In a recent interview, CNN anchor
Anderson Cooper said that he “immediately regretted” how he came
out gay to his famous mother Gloria Vanderbilt.
Cooper and Vanderbilt's relationship is
the subject of an upcoming book, The
Rainbow Comes and Goes: A Mother and Son Talk About Life, Love and
Loss, and an HBO documentary, Nothing
Left Unsaid, which premieres on the premium cable network on
Saturday, April 9.
Cooper
told PEOPLE that he came out to himself at 11, but waited 10
years before telling his mother.
“I came out to my friends in high
school, but it wasn't until I was 21, I think, that I came out to my
mom,” he said. “And it was interesting, because we had never
discussed it after I'd come out. She accepted it and met boyfriends
I had and life continued, but we never talked about the actual moment
that I had come out to her because we both had different perceptions
and understandings of what I had said.”
Cooper, 48, said that he “immediately
regretted” how he came out to his mother, saying that including the
phrase “I think I am” led to a sense that his mother perceived
his identification as a gay man as an uncertainty.
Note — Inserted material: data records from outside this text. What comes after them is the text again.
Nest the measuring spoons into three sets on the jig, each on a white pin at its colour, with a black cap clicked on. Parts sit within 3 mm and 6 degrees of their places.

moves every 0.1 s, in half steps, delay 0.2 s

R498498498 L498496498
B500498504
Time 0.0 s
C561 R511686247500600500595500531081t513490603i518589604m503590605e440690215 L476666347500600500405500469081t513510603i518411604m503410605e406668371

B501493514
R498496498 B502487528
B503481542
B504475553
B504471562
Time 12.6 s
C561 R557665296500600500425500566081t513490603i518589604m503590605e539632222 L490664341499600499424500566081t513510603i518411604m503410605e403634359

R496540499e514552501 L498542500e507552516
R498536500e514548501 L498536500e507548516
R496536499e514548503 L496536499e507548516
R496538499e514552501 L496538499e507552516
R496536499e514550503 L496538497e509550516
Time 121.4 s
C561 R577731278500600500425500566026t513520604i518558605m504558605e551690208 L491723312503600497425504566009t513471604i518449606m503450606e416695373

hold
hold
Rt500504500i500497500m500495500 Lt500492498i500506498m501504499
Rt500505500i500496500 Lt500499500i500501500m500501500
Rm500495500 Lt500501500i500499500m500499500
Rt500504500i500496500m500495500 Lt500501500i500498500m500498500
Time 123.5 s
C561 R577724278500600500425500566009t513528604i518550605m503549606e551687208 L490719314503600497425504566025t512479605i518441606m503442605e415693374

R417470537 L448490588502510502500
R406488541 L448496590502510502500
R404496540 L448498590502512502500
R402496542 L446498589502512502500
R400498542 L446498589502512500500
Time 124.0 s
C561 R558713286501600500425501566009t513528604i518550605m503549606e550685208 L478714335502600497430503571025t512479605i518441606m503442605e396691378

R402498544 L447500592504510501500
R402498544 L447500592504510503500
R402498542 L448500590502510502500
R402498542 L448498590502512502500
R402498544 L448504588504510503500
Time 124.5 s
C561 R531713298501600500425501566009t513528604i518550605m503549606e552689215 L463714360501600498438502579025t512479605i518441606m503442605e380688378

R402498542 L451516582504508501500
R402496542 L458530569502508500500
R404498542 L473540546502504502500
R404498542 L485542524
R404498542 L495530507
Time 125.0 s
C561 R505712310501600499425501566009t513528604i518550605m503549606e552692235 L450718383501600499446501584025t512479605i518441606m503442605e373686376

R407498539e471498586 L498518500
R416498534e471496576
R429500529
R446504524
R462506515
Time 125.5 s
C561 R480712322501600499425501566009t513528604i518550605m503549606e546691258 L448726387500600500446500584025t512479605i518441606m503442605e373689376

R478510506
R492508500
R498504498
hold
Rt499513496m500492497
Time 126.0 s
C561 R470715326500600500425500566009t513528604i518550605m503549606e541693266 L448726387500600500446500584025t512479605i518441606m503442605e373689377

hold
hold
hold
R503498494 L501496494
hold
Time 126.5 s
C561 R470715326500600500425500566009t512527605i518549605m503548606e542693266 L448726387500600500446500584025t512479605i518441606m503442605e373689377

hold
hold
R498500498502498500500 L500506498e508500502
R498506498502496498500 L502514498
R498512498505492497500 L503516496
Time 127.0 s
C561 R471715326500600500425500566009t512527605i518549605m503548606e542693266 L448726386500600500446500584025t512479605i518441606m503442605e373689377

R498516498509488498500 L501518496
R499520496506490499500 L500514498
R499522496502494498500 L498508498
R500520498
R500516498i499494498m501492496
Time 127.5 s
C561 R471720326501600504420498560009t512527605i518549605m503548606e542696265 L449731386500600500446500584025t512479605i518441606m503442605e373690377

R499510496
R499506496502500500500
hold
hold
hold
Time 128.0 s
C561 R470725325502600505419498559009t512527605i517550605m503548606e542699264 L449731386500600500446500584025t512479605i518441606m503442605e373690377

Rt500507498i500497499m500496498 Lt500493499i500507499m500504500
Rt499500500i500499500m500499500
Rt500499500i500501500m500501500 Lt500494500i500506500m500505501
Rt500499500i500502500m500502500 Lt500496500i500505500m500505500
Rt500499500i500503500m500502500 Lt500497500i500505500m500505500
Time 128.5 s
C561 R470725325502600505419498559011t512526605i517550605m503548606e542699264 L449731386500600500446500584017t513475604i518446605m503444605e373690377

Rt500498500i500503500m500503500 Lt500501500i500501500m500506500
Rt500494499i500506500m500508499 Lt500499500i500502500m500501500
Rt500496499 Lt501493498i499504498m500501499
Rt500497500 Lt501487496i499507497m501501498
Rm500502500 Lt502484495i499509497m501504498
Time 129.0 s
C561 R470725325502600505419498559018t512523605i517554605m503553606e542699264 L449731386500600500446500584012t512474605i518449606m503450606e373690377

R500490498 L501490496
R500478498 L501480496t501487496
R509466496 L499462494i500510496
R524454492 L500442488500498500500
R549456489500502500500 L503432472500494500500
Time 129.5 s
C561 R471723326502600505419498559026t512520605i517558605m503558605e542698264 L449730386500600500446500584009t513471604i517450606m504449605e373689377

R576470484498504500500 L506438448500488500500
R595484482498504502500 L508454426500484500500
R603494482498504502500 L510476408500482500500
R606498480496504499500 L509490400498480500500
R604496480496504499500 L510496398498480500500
Vanderbilt, 92, shocked her son during
the taping by revealing that she had a brief relationship with a girl
at 13.
“What?? Hello? This is news to me,”
Cooper said.
“We had this sort of lesbian
relationship and it felt so great,” she
said.
Vanderbilt's mother, Gloria Morgan
Vanderbilt, lost custody of her daughter amid accusations that she
was a lesbian. The custody battle made national headlines in 1934.
Vanderbilt told PEOPLE that her mother dated men and women.
“I thought, 'Have I inherited this?'
I worried about it for many many years until I knew I was interested
in boys and then I resolved it,” she said.